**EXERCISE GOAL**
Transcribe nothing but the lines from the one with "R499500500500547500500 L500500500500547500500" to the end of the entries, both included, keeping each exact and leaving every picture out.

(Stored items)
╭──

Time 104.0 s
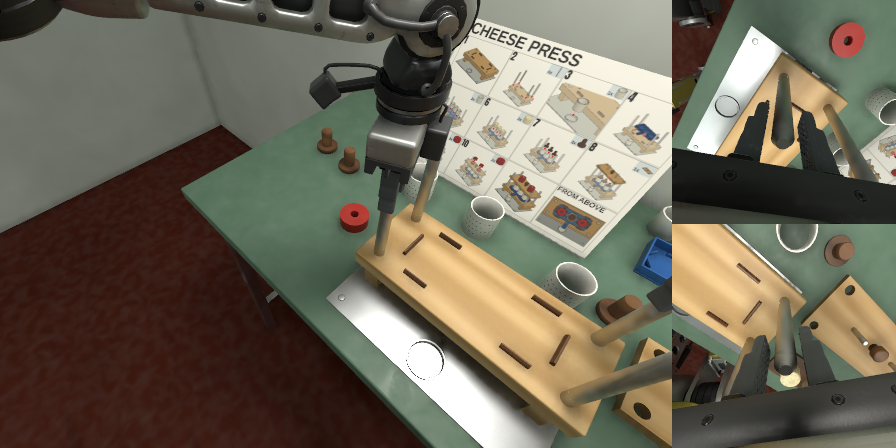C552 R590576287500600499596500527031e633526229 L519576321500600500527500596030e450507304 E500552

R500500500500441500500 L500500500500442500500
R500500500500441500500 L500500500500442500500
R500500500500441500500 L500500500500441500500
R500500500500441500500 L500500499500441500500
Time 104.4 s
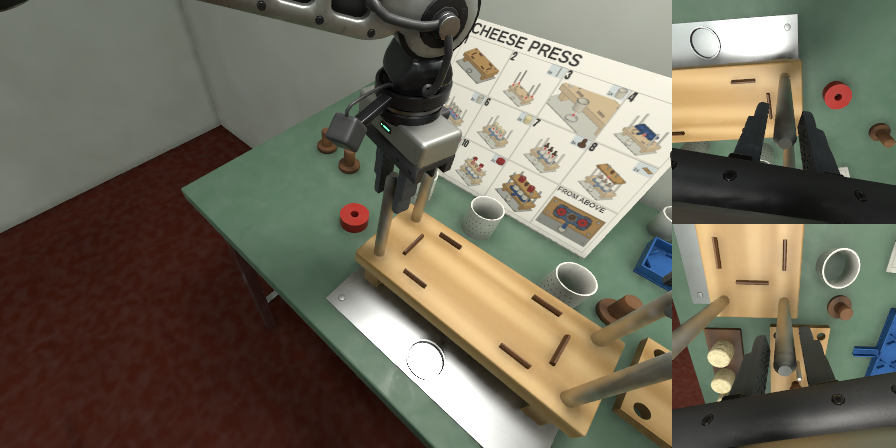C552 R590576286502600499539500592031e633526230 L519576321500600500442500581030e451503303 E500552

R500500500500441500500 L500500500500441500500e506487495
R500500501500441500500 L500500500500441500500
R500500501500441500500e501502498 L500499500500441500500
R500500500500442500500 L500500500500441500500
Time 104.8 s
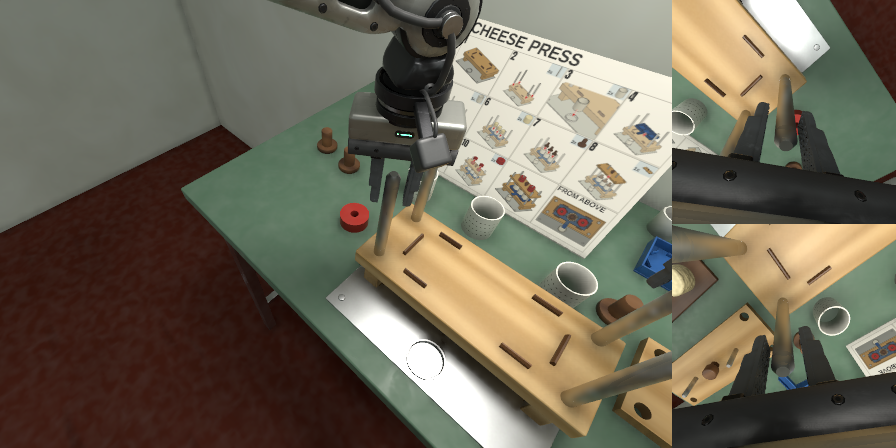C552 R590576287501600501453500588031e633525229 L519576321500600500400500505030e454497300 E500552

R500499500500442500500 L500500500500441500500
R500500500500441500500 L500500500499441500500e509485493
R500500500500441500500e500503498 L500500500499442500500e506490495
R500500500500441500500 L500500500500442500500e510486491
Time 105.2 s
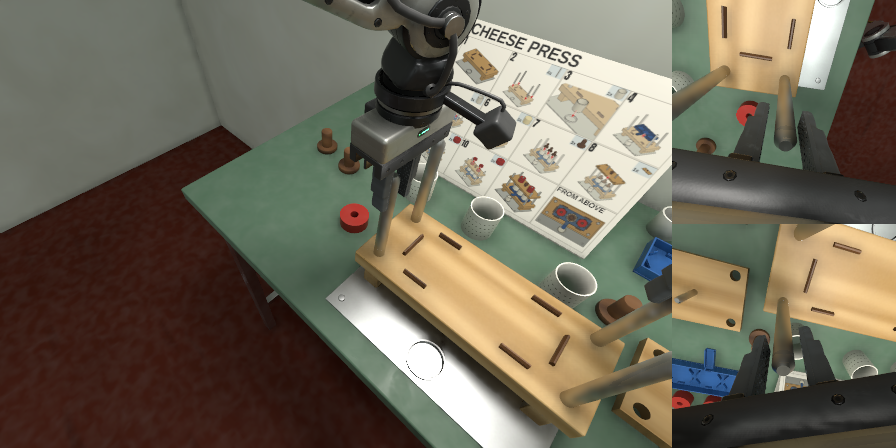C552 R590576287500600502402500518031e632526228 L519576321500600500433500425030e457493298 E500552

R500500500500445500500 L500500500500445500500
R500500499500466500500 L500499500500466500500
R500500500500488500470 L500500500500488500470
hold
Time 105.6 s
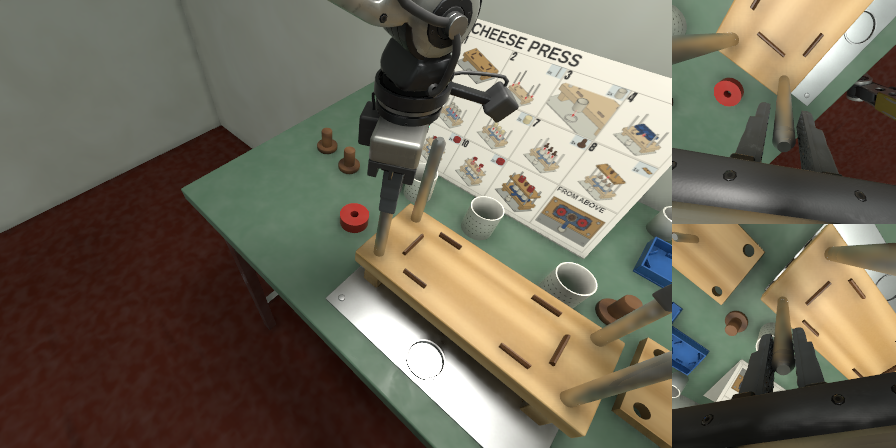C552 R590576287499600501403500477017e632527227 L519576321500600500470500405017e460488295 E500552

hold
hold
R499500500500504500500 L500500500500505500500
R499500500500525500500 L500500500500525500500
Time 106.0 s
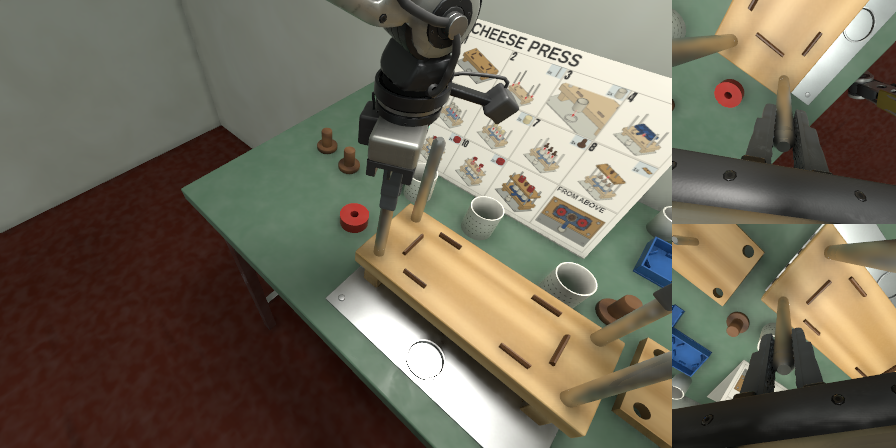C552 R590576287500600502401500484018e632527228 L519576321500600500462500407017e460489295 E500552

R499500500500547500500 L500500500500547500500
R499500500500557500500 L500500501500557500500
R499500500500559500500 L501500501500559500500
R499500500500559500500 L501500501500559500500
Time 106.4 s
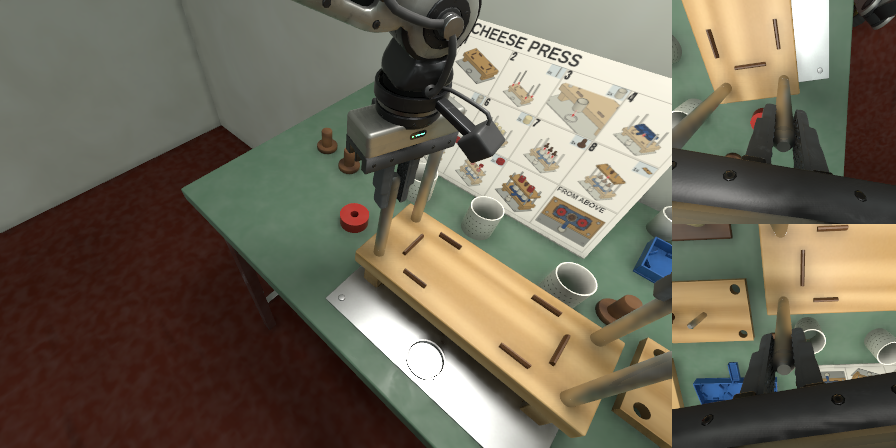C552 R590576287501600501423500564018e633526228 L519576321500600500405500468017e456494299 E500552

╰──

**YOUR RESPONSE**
R499500500500547500500 L500500500500547500500
R499500500500557500500 L500500501500557500500
R499500500500559500500 L501500501500559500500
R499500500500559500500 L501500501500559500500
Time 106.4 s
C552 R590576287501600501423500564018e633526228 L519576321500600500405500468017e456494299 E500552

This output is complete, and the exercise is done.